From the moment she put on those glasses, the interaction became totally natural. Instead of awkwardly holding up a smartphone and pointing its camera at stuff, she merely looked at it. (At one point she even petted and cuddled her dog with both hands while still using the chatbot.)

And in this Google DeepMind Astra video (posted after last week’s event), AI is interacting with content on a phone screen (rather than using the phone to point at non-phone objects). 

Given the video, it’s unlikely the commercialization of an actual consumer and business product — let’s call it “Pixel Glasses” — is imminent. Two years ago, Google I/O featured a research product showing translation glasses, which looked like a promising idea until Google killed it last year. 

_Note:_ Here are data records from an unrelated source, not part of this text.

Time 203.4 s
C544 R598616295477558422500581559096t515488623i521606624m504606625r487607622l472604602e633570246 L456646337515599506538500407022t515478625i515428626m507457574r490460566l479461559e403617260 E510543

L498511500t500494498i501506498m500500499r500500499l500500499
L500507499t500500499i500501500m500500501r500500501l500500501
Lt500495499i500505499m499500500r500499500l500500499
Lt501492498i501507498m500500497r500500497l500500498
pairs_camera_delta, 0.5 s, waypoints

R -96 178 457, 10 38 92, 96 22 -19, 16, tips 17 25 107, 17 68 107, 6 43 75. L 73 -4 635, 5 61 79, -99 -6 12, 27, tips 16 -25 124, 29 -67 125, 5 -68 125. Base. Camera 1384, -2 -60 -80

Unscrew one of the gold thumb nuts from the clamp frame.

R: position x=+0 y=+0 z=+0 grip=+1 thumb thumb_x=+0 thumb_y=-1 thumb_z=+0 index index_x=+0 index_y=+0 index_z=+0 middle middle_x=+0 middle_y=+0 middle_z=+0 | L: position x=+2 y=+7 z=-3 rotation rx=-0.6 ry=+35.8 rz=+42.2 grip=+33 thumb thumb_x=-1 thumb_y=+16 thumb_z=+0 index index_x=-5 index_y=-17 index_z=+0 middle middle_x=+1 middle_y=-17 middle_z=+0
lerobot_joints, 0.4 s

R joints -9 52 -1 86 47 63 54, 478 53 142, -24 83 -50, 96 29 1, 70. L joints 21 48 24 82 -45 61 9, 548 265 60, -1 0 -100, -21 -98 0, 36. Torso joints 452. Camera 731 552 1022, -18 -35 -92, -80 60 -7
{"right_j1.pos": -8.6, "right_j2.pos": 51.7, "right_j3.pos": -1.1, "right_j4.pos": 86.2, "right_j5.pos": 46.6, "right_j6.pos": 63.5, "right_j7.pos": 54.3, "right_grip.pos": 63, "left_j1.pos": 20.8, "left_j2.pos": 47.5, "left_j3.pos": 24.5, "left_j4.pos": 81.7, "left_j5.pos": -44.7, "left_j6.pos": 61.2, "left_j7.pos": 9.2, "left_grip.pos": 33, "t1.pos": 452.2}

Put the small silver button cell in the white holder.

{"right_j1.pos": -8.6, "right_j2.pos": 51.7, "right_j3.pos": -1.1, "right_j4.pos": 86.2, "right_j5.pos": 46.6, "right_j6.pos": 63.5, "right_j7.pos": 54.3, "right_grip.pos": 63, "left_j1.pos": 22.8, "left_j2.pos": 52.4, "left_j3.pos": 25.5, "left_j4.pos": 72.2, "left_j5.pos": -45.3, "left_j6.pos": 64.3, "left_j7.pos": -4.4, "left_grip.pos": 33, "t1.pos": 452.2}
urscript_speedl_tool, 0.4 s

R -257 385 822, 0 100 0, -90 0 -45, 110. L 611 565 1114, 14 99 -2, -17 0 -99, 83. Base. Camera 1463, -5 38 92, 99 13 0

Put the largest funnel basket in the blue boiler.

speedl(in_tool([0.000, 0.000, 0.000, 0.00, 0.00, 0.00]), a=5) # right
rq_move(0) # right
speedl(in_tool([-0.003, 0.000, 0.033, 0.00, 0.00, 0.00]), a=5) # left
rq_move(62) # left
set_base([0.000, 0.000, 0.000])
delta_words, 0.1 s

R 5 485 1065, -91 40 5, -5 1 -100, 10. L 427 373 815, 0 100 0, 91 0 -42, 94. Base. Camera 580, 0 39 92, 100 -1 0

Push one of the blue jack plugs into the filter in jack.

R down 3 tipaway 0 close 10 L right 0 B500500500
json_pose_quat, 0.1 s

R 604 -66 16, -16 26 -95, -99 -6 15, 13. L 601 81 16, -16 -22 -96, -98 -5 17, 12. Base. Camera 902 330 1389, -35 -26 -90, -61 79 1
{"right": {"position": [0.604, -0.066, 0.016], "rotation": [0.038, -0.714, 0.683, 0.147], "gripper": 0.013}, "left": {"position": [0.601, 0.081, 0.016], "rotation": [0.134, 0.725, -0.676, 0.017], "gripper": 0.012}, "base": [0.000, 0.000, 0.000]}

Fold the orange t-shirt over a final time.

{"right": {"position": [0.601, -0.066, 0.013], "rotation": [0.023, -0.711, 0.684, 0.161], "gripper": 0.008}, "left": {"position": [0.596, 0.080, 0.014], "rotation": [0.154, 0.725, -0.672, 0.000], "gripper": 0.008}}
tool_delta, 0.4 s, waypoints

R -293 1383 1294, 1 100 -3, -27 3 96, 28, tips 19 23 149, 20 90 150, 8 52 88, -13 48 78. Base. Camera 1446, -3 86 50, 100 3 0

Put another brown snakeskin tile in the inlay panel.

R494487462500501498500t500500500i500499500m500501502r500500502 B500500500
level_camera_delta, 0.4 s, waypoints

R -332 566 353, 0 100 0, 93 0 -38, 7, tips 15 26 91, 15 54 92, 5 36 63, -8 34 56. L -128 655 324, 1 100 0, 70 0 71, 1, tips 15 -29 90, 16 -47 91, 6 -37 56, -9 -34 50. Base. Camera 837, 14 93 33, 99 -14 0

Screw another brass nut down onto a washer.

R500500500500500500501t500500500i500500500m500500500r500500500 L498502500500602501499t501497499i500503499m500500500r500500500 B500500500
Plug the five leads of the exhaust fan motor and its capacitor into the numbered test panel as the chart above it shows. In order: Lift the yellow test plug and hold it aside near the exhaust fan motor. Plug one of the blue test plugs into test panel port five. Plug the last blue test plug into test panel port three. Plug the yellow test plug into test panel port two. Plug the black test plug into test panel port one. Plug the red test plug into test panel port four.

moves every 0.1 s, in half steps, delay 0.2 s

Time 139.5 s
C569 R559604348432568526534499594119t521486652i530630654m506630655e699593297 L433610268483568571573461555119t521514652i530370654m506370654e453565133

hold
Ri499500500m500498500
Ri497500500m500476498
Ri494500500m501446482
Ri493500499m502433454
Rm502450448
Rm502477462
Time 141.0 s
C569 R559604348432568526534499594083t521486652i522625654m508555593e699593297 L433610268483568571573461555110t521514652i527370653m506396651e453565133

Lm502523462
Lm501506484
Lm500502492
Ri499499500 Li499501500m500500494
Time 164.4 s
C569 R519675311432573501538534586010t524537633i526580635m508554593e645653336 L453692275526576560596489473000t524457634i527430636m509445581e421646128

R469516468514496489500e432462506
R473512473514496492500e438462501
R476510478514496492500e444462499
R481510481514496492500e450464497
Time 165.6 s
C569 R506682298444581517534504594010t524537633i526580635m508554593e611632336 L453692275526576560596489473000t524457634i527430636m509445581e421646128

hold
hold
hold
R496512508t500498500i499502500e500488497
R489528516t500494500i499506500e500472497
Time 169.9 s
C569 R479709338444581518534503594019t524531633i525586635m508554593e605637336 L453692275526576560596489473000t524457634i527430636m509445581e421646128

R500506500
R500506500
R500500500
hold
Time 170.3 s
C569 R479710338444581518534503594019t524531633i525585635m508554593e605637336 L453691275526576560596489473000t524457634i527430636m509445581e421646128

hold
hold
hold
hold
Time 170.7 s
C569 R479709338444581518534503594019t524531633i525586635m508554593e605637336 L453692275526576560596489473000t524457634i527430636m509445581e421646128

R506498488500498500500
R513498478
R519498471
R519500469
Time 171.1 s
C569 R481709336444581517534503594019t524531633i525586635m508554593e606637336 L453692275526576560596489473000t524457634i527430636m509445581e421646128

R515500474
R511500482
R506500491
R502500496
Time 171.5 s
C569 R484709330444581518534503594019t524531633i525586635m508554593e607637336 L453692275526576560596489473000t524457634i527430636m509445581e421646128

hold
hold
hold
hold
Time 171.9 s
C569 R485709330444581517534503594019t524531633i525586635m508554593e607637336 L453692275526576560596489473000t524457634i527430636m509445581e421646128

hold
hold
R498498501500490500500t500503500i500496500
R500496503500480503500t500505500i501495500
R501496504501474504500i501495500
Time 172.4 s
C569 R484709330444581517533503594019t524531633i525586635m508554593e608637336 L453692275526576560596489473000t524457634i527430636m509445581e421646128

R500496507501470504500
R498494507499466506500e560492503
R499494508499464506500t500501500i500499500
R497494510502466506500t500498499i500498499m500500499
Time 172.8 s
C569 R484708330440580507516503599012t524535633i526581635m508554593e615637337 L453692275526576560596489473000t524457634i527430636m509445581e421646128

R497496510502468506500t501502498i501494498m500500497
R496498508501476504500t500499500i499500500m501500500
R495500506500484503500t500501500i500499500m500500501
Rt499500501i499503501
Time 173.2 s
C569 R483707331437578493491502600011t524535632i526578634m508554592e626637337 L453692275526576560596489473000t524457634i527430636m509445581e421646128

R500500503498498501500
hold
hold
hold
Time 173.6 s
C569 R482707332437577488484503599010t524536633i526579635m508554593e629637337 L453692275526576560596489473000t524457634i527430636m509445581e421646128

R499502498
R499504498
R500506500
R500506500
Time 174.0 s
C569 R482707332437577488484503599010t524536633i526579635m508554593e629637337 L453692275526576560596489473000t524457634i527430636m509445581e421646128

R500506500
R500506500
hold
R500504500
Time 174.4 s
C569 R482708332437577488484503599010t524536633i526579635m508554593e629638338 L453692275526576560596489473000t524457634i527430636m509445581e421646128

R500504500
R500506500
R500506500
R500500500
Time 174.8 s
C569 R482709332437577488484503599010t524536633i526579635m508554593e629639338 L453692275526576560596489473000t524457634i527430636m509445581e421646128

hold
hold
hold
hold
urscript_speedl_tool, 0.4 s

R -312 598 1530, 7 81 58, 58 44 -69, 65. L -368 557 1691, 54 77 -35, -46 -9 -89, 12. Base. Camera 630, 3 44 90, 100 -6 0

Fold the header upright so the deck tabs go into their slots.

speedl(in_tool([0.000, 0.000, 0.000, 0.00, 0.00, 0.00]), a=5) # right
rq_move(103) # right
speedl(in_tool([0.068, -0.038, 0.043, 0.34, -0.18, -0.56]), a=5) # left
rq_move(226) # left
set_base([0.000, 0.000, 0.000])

What nobody’s talking about now is that, in hindsight, those translation glasses were almost certainly based on video-enhanced multimodal AI. While they translate audio of people speaking Mandarin, Spanish and English — with subtitles displayed to the wearer of the glasses in English — they also show American Sign Language translated into English subtitles. At the time, people shrugged at this segment of the video, but now it’s clear: Multimodal AI was reading the sign language and translating it in real time (or faking that). 

I think we need to update the narrative on this, which is that the Google translate glasses weren’t cancelled. That demo was really just an early prototype of the Astra features Google didn’t want to announce two years ago. 

And, in fact, the prototype glasses in the Astra video look the same as the glasses in the translation glasses video — they’ll probably using the same prototype hardware. 

Meanwhile, we were reminded that Google continues to work on AI glasses hardware products when on May 9, the Patent Office granted Google a patent based on technology owned by a company it acquired four years ago, called North. The patent describes systems and methods for laser projectors with optical engines capable of measuring light intensity and laser output power. These projectors are designed to be integrated into AI glasses. 

While companies like Google can design and manufacture their own AI glasses, any other AI company could partner with either Luxottica, as Meta has, or with a startup like Avegant, which (together with partners Qualcomm and Applied Materials and which I wrote about in March) can supply the hardware for a product branded with the AI company’s brand. So, we can look forward to OpenAI Glasses, Perplexity Glasses, Pi Glasses, Bing Glasses, Claude Glasses and (my favorite possibility) Hugging Face Glasses.

I’ve been predicting that a massive AI glasses industry is about to take off and take over. It will probably happen next year. And the new trend in multimodal AI with video as one of the modes should convince everyone how big the AI glasses market will be.